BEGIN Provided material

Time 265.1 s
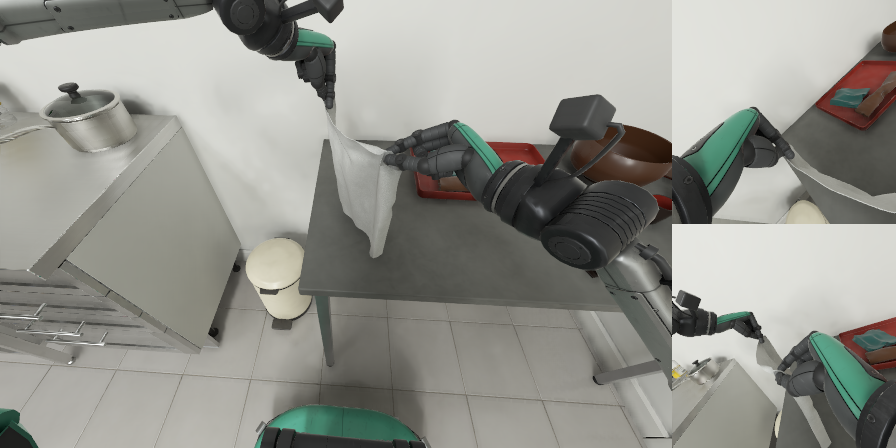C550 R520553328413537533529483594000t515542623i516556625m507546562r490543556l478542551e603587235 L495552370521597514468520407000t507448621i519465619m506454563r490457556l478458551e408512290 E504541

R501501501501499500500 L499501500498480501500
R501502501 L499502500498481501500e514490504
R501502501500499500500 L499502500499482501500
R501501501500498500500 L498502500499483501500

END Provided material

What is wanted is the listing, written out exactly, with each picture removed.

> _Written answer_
Time 265.1 s
C550 R520553328413537533529483594000t515542623i516556625m507546562r490543556l478542551e603587235 L495552370521597514468520407000t507448621i519465619m506454563r490457556l478458551e408512290 E504541

R501501501501499500500 L499501500498480501500
R501502501 L499502500498481501500e514490504
R501502501500499500500 L499502500499482501500
R501501501500498500500 L498502500499483501500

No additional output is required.